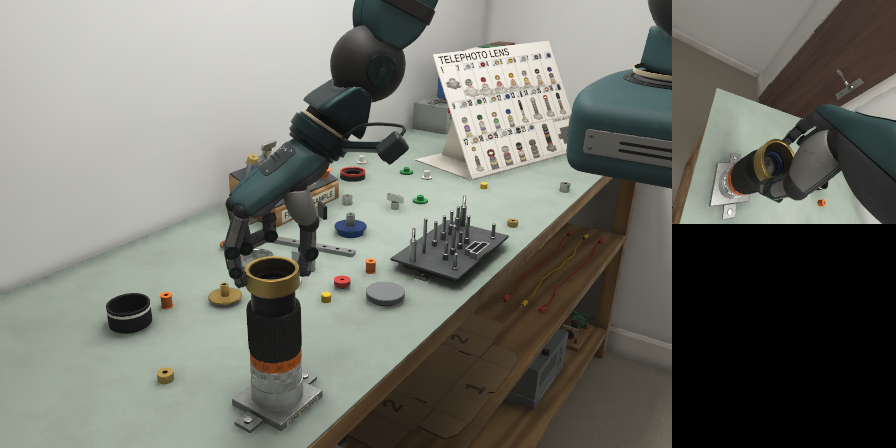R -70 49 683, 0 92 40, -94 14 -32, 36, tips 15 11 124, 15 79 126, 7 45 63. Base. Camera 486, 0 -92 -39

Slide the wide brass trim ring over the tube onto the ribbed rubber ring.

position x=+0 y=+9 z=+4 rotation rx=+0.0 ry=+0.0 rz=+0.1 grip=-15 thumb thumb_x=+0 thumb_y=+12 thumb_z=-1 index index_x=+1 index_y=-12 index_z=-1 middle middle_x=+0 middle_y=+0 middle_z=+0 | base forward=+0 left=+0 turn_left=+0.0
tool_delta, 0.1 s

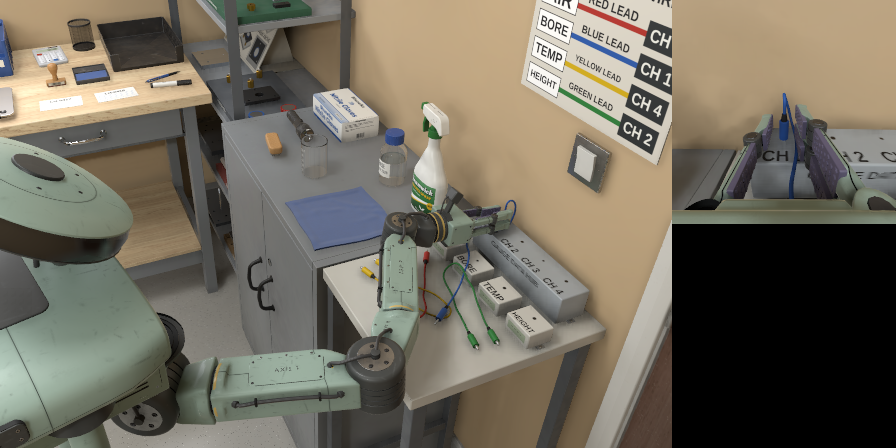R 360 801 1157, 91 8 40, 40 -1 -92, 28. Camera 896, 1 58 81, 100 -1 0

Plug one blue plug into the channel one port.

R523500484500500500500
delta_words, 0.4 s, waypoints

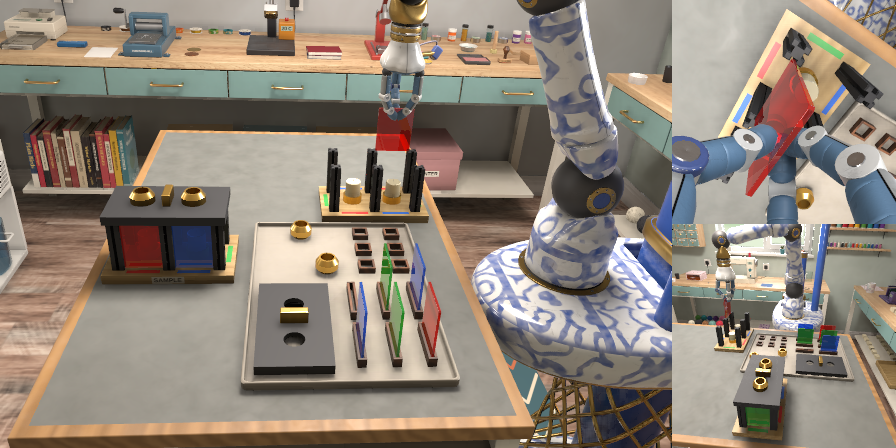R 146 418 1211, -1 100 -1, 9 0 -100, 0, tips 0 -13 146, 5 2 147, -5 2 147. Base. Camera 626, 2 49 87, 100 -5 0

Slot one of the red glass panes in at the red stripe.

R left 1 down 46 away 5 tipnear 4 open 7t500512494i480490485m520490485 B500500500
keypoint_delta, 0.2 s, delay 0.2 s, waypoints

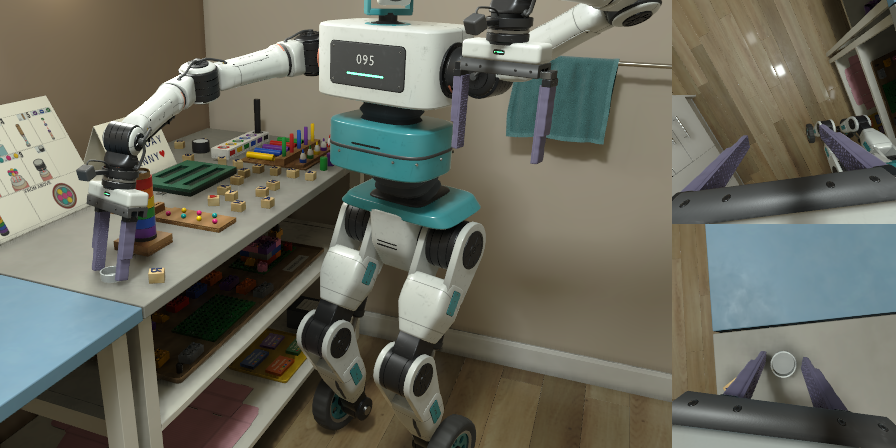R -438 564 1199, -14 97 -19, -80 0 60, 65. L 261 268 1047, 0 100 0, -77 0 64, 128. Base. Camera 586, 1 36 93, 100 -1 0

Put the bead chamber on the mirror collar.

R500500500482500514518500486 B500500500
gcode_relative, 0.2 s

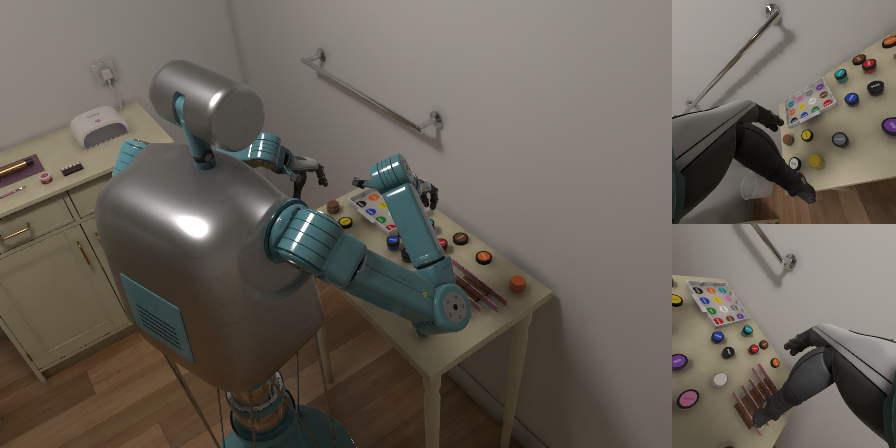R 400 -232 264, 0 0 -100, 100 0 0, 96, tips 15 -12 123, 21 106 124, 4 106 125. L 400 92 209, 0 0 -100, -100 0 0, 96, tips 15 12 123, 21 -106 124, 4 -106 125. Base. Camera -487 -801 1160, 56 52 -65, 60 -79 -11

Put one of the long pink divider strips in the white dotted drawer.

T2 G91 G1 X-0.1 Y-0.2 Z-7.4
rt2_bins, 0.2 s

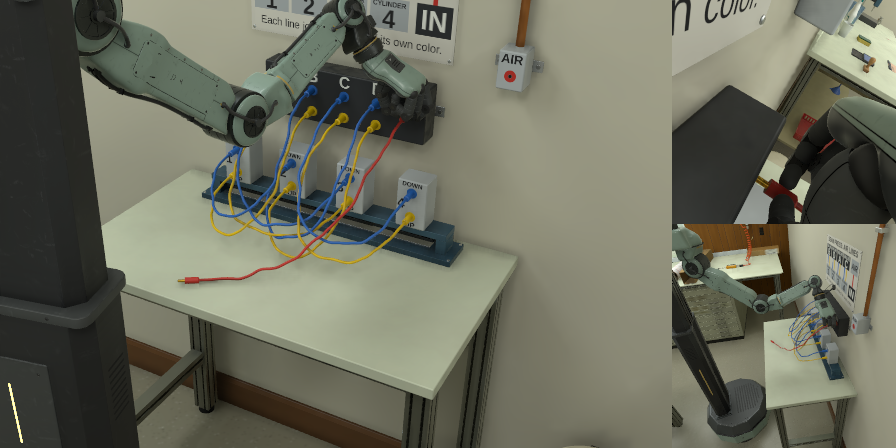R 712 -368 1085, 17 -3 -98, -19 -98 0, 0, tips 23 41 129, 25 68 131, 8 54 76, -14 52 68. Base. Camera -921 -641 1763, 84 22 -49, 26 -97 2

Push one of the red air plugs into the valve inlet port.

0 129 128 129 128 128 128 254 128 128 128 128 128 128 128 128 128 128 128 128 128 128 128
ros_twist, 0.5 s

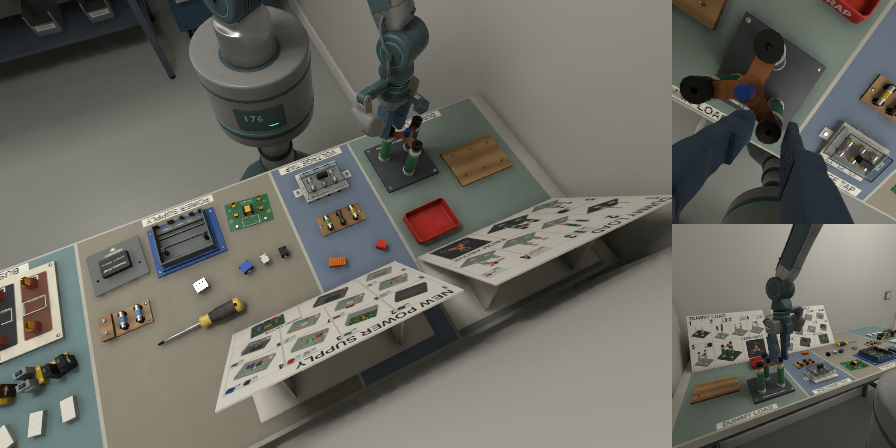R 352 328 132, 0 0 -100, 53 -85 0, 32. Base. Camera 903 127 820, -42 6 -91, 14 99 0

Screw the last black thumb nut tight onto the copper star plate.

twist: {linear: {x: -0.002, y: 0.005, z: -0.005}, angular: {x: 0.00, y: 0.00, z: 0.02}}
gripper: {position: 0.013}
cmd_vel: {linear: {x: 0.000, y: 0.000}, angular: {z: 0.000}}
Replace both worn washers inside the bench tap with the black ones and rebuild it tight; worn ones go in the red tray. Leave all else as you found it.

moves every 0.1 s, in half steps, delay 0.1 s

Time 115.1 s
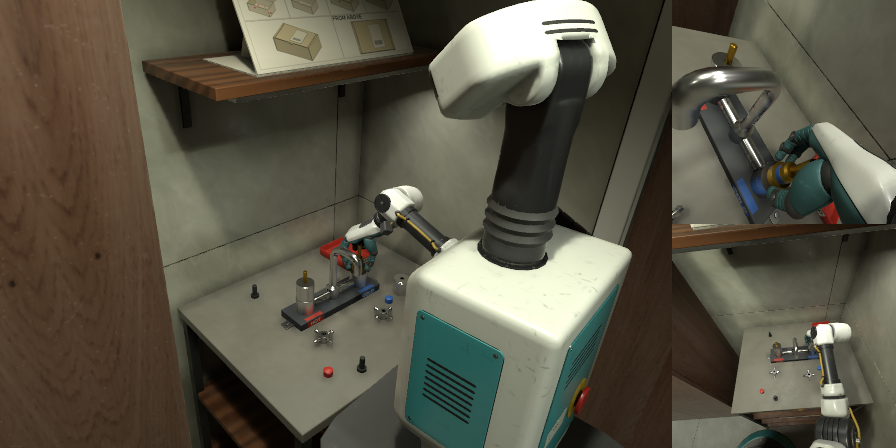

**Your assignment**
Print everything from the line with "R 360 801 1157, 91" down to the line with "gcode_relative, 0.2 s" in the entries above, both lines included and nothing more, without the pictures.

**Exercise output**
R 360 801 1157, 91 8 40, 40 -1 -92, 28. Camera 896, 1 58 81, 100 -1 0

Plug one blue plug into the channel one port.

R523500484500500500500
delta_words, 0.4 s, waypoints

R 146 418 1211, -1 100 -1, 9 0 -100, 0, tips 0 -13 146, 5 2 147, -5 2 147. Base. Camera 626, 2 49 87, 100 -5 0

Slot one of the red glass panes in at the red stripe.

R left 1 down 46 away 5 tipnear 4 open 7t500512494i480490485m520490485 B500500500
keypoint_delta, 0.2 s, delay 0.2 s, waypoints

R -438 564 1199, -14 97 -19, -80 0 60, 65. L 261 268 1047, 0 100 0, -77 0 64, 128. Base. Camera 586, 1 36 93, 100 -1 0

Put the bead chamber on the mirror collar.

R500500500482500514518500486 B500500500
gcode_relative, 0.2 s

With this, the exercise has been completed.